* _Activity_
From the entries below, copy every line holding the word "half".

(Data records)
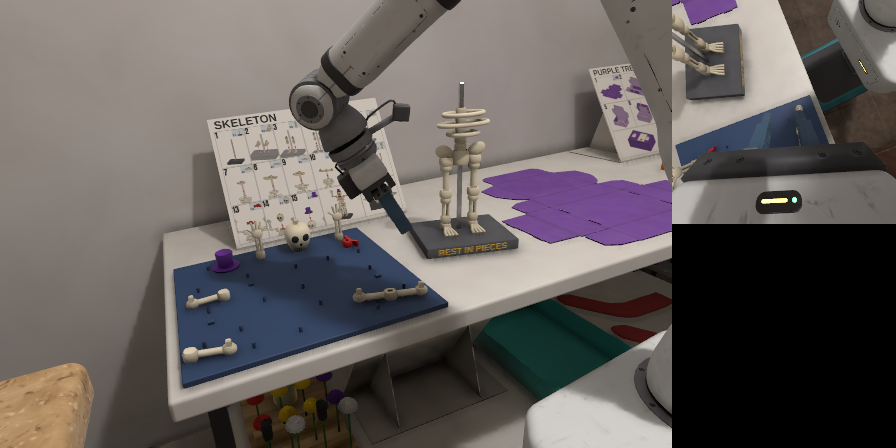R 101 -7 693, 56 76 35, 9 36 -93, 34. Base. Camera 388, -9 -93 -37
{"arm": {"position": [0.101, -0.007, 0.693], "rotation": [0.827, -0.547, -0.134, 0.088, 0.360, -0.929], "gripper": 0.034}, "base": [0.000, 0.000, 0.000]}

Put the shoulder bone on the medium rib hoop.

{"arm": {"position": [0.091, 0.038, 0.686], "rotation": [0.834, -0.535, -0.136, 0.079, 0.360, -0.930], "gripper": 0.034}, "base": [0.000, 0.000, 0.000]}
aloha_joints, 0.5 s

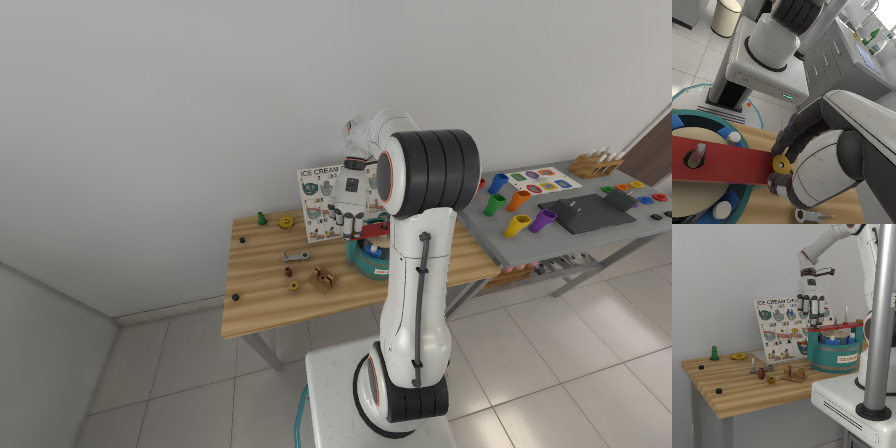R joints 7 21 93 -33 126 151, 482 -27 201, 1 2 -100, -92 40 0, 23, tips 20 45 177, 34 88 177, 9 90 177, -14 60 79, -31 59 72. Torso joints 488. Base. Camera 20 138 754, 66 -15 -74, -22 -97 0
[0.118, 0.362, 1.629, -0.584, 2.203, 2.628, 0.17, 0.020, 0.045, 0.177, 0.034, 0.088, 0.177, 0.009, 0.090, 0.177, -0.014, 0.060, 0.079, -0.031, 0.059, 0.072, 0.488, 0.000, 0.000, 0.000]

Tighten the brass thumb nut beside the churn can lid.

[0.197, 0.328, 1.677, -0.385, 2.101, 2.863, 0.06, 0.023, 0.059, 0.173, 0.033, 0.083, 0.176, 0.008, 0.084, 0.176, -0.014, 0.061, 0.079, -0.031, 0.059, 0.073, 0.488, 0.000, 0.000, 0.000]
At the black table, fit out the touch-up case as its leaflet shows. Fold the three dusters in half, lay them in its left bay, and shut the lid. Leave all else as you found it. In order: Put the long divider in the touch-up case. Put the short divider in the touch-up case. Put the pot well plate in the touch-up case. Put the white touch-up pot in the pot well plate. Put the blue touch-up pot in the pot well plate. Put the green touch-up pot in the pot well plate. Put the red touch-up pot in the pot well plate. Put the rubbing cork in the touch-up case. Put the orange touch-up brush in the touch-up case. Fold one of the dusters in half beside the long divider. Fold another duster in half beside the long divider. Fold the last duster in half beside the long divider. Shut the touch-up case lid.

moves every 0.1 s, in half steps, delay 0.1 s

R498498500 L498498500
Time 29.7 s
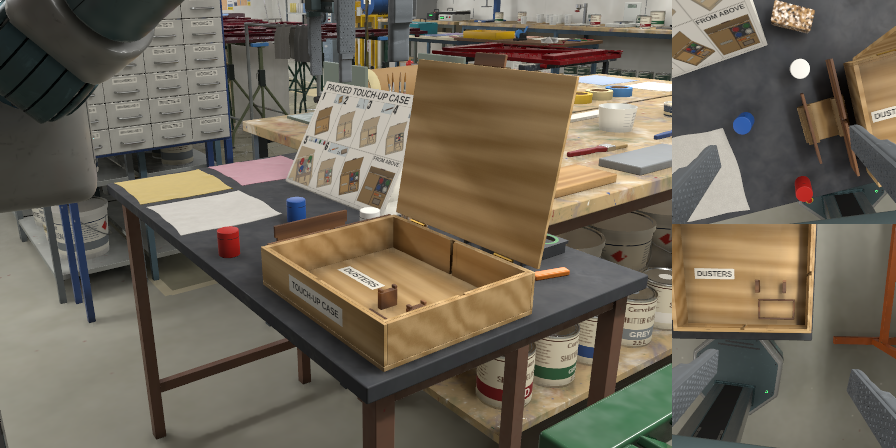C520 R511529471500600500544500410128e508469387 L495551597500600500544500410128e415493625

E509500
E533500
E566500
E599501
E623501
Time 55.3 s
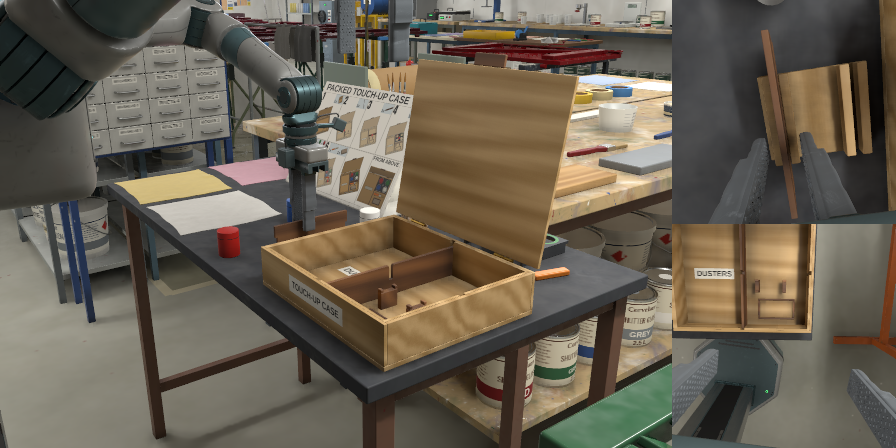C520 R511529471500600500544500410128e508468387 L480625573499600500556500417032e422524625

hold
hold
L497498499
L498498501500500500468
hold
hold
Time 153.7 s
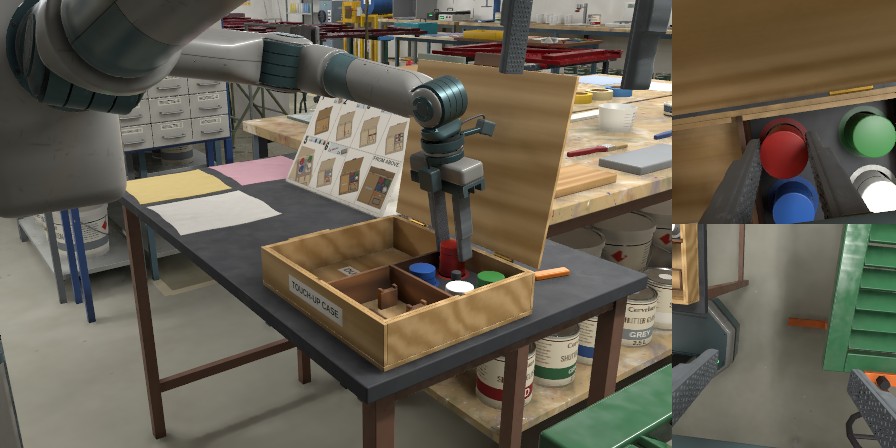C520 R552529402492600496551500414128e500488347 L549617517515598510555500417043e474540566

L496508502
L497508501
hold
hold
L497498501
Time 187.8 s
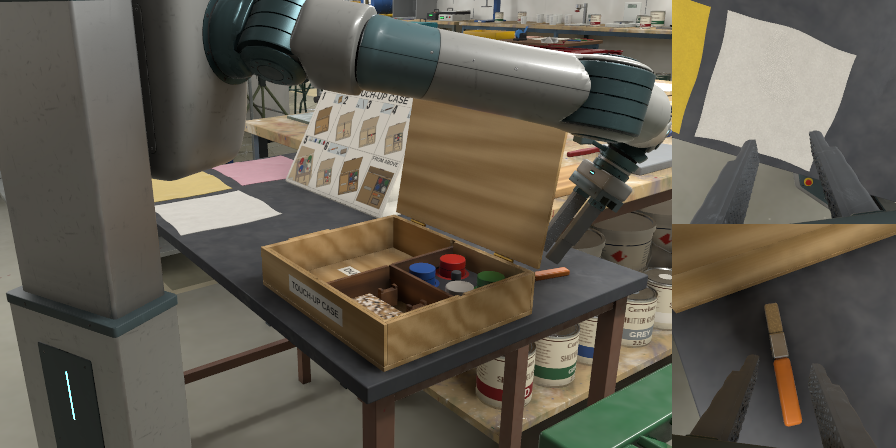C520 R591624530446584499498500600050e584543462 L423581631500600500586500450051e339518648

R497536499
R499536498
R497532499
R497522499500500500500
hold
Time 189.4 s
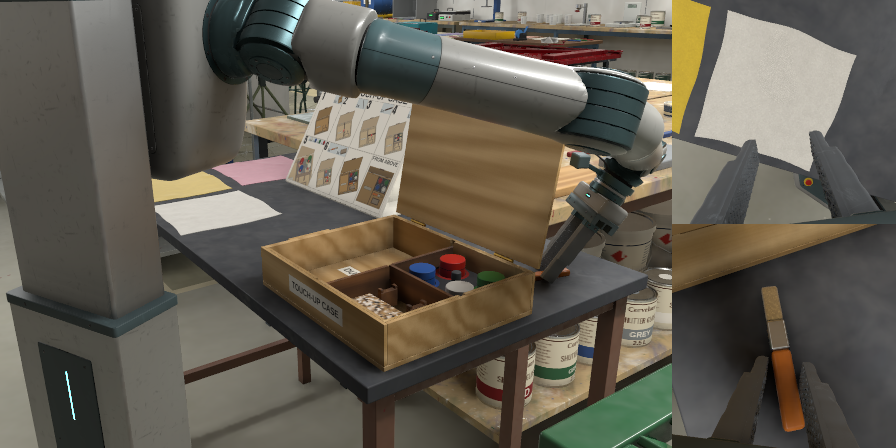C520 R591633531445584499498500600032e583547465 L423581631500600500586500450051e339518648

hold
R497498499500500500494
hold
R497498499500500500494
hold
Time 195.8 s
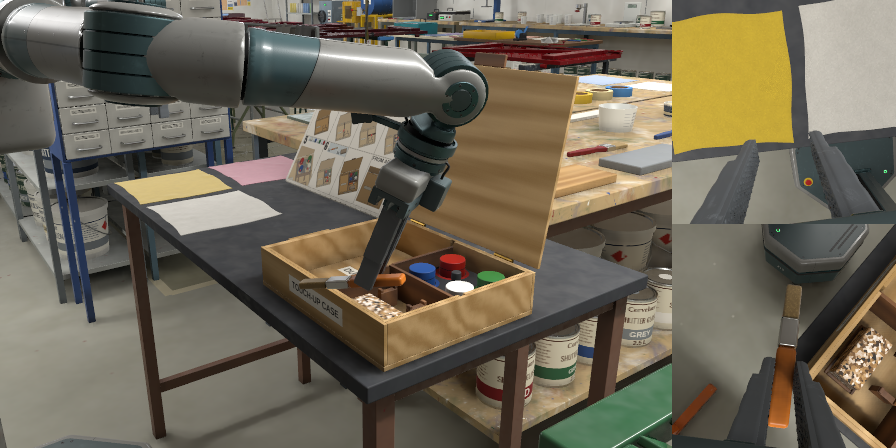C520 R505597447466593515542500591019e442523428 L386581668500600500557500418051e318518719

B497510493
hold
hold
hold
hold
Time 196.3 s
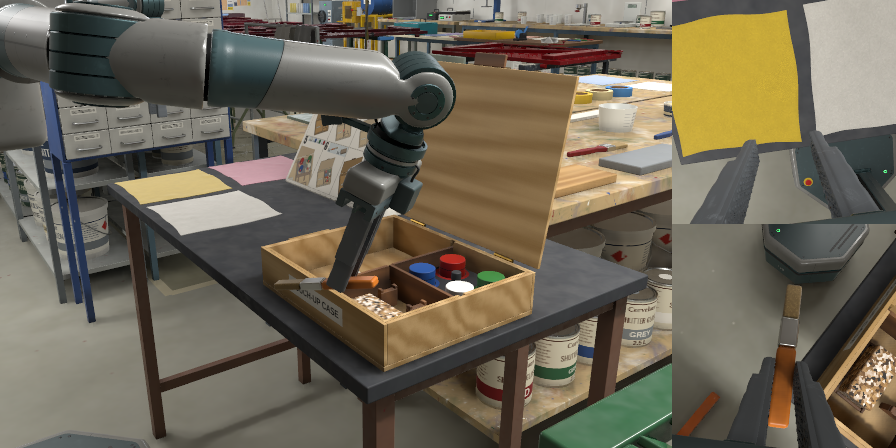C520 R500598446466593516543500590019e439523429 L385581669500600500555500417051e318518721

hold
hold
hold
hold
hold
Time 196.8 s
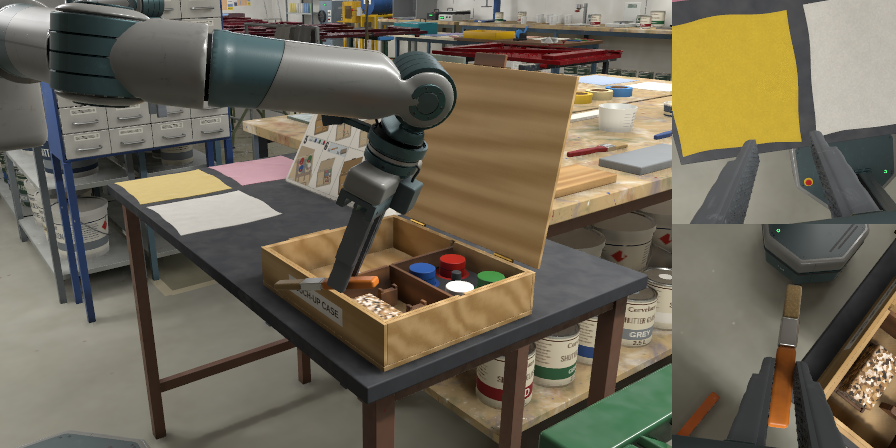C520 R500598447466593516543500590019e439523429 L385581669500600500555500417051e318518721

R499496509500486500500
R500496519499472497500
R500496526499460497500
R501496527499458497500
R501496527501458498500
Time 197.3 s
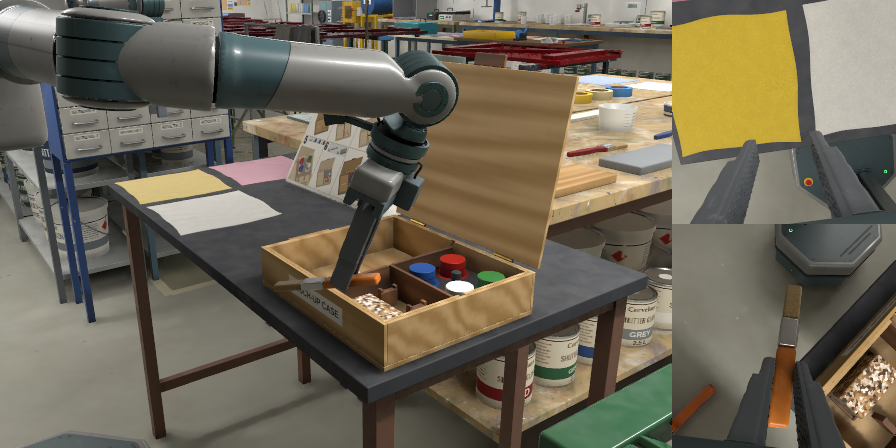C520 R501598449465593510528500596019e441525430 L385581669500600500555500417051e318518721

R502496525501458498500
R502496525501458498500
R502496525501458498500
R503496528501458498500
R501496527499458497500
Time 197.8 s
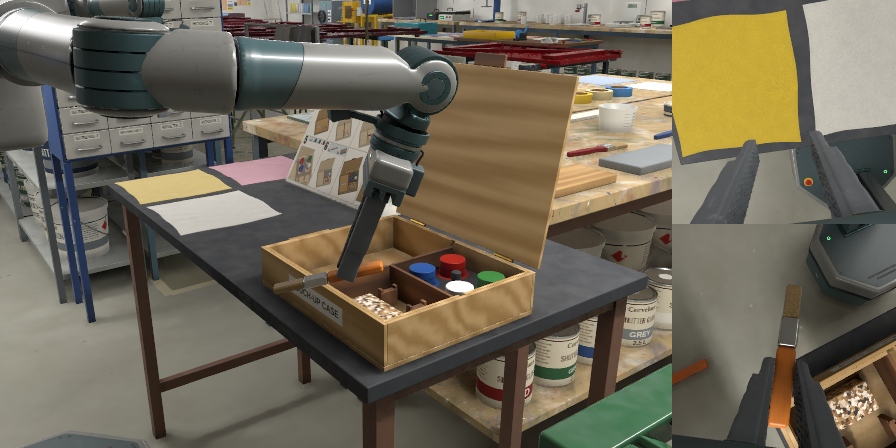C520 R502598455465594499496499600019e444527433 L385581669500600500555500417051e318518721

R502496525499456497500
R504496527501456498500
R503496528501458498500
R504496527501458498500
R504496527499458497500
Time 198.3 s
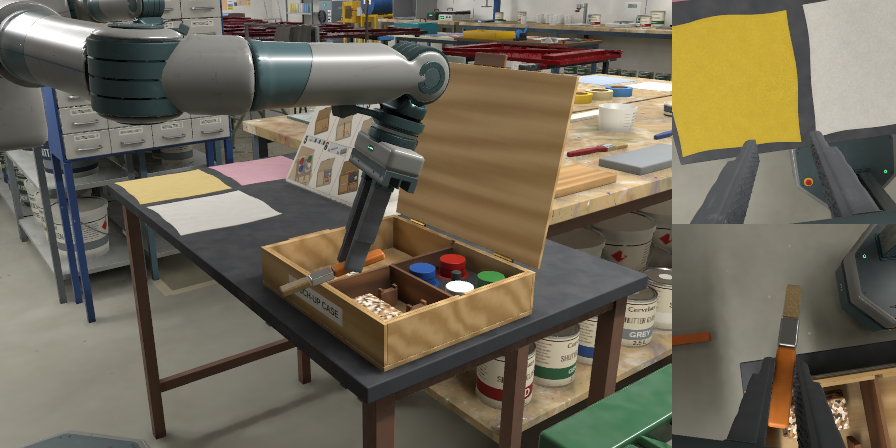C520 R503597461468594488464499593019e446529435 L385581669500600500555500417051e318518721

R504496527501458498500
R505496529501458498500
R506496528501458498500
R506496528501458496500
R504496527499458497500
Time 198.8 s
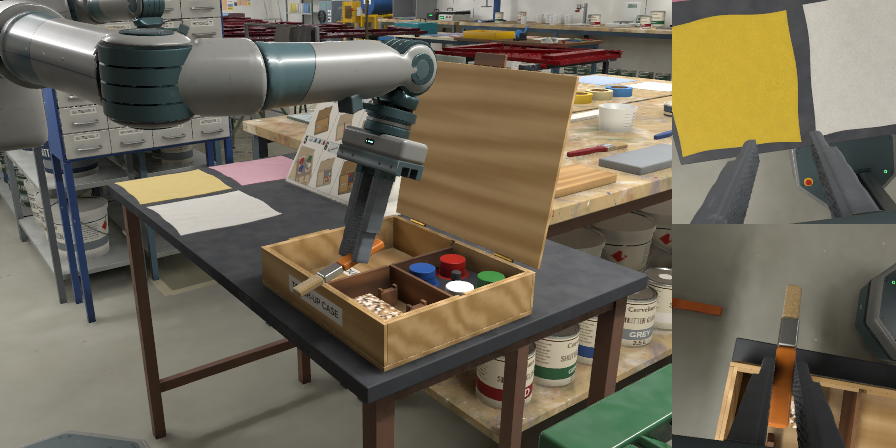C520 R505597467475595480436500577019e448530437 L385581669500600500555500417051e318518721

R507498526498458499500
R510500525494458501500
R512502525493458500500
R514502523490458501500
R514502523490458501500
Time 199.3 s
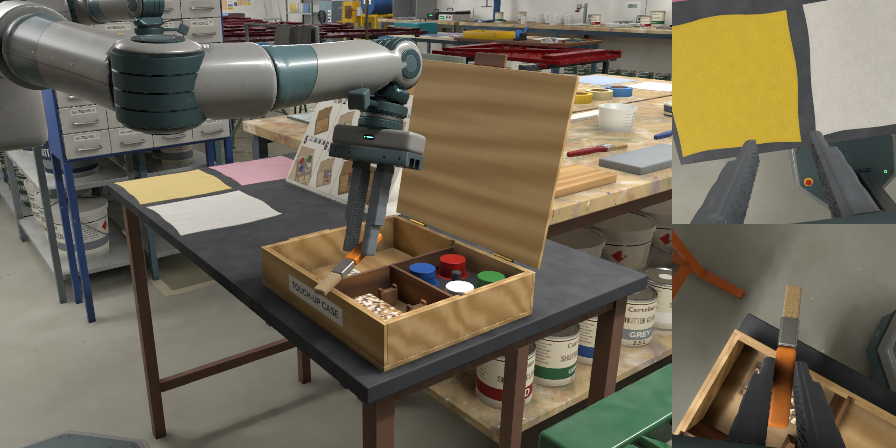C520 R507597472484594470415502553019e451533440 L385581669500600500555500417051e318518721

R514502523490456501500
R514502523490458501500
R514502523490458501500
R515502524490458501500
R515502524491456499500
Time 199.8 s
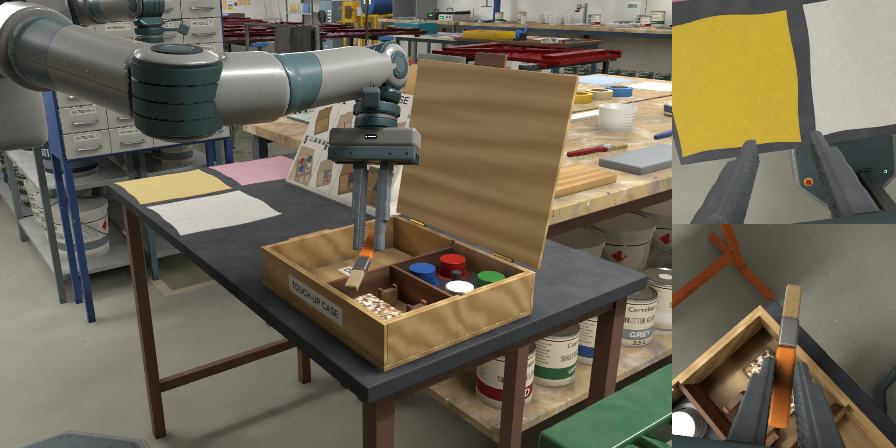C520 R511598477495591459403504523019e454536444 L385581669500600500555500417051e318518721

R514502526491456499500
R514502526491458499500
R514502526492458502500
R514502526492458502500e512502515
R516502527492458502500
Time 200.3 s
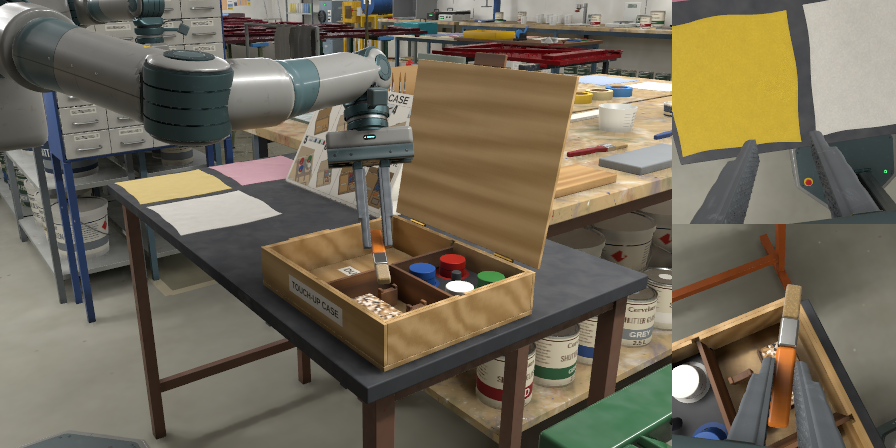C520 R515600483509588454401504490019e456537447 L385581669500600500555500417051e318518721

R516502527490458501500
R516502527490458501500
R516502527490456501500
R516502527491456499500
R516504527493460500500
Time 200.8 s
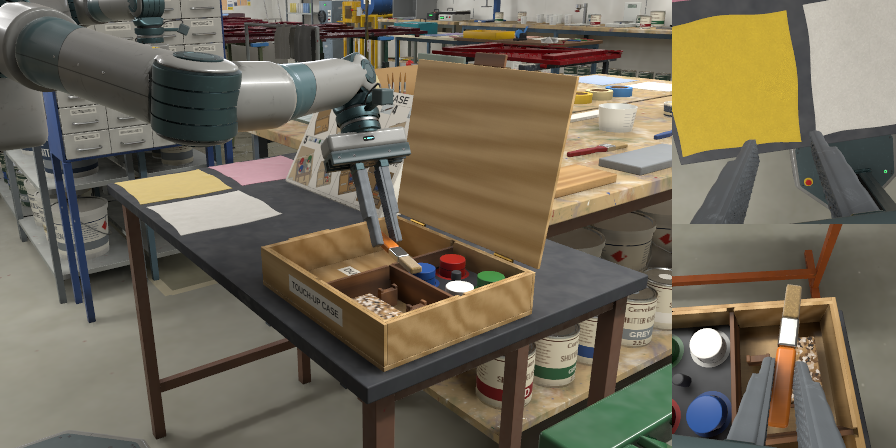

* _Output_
At the black table, fit out the touch-up case as its leaflet shows. Fold the three dusters in half, lay them in its left bay, and shut the lid. Leave all else as you found it. In order: Put the long divider in the touch-up case. Put the short divider in the touch-up case. Put the pot well plate in the touch-up case. Put the white touch-up pot in the pot well plate. Put the blue touch-up pot in the pot well plate. Put the green touch-up pot in the pot well plate. Put the red touch-up pot in the pot well plate. Put the rubbing cork in the touch-up case. Put the orange touch-up brush in the touch-up case. Fold one of the dusters in half beside the long divider. Fold another duster in half beside the long divider. Fold the last duster in half beside the long divider. Shut the touch-up case lid.
moves every 0.1 s, in half steps, delay 0.1 s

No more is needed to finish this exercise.